Communism tempted many of Field’s generation. Most, having observed the chasm between its promise and brutal reality, eventually moderated or abandoned their early zeal. Not Field. Though the dream of a triumphant working class soured and turned murderous, he stayed locked to his faith. He did not die a martyr in battle, but eventually he embraced a form of the martyrdom of innocents—his own among them—because that is what his master, Stalin, ordained.

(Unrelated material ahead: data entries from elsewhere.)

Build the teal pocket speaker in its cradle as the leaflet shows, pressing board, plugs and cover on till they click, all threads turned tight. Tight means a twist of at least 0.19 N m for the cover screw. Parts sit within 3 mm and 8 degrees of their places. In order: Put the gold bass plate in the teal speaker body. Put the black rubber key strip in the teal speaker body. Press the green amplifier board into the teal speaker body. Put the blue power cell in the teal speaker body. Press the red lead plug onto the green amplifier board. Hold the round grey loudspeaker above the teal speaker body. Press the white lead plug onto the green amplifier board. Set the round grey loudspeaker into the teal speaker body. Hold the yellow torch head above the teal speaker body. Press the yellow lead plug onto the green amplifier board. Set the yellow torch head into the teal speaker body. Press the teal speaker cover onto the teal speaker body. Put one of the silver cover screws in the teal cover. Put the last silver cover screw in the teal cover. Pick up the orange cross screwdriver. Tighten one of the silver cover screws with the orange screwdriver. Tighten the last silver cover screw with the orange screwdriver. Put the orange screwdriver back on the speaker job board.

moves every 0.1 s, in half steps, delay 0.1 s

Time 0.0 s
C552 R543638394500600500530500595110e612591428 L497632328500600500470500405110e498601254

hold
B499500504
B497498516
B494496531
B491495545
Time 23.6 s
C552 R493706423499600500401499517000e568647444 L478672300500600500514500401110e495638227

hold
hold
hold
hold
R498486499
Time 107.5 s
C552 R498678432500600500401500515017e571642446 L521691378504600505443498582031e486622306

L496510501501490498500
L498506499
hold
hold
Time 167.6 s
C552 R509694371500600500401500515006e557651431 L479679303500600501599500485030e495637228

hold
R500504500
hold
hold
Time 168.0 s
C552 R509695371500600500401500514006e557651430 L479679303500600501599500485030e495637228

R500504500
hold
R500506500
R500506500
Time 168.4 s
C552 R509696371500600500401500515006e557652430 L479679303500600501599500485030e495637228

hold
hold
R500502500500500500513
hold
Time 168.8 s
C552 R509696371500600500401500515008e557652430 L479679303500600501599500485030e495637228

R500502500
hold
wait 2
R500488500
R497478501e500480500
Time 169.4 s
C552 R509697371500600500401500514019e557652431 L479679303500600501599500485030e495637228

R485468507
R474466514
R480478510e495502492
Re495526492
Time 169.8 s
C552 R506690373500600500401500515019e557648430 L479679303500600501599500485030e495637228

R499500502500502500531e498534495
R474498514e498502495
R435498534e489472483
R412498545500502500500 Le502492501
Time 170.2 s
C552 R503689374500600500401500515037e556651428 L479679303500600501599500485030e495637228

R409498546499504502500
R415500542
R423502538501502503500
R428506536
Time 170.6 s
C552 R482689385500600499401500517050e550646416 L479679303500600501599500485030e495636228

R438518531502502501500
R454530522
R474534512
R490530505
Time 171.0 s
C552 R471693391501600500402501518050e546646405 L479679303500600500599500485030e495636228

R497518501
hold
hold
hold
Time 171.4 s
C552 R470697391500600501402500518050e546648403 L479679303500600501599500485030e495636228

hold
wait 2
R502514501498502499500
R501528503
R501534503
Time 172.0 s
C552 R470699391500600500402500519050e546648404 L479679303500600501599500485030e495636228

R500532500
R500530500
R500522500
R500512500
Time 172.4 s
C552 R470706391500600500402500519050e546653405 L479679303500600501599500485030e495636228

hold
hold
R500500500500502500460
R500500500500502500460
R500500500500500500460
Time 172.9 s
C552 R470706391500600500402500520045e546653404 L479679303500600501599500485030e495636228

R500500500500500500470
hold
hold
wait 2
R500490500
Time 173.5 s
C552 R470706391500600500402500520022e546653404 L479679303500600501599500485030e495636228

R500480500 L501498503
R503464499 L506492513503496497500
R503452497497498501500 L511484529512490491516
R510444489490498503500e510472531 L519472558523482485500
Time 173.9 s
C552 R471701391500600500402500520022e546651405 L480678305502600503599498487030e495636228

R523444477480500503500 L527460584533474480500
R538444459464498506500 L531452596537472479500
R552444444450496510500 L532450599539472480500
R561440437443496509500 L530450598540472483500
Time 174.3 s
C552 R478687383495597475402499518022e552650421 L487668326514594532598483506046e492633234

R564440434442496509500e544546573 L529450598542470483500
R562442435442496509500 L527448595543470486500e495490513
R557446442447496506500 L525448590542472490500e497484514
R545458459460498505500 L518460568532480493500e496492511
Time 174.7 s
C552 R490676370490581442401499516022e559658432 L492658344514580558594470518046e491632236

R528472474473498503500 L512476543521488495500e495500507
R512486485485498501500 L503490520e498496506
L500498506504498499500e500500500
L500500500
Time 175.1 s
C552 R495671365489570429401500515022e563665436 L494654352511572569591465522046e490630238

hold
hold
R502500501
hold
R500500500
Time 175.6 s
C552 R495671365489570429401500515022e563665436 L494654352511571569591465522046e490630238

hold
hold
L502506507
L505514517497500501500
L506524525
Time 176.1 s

Field never publicly spoke nor wrote candidly about his terrible choices. As Hungarian journalists working for American wire services in Budapest in the 1950s, my parents covered Field’s arrest by Soviet authorities, as well as the show trial that followed. Then, my parents were themselves arrested, and my father shared Field’s interrogator before his own fake trial for espionage. Moreover, my father was held in the same cell the American had previously occupied, both had been “Prisoner No. 410” for a period. Then, during the chaos of the Hungarian Revolution of October 1956, my parents located Field and his wife, and conducted the only known interview with them. Those are the circumstances that led me to write a book about him.

The post-Soviet Russia of Vladimir Putin is a craven, sly player on the international stage—a ruthlessly self-interested authoritarian, nationalistic project. Any pretense or sense of romance or idealism about Moscow’s role in global affairs is long gone, and so it is sometimes hard to remember now the power Russia once wielded in subverting some of our best and brightest through its appropriation of the socialist ideal.

But history—and a certain human vulnerability toward messiahs of all stripes—makes clear that there will be other waves of fanaticism in the future. They may be as dangerous and hard to control as the movement that now captures fighters for militant Islam, or the one that once held Noel Field. And Americans must always ensure that their own ideals are maintained and renewed, to withstand these external threats and misguided betrayals from within.